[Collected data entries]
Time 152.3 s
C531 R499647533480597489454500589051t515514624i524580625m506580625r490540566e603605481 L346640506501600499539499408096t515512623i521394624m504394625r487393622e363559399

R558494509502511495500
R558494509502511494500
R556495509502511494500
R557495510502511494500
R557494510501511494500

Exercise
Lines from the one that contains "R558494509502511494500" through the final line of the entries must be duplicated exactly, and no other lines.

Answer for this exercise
R558494509502511494500
R556495509502511494500
R557495510502511494500
R557494510501511494500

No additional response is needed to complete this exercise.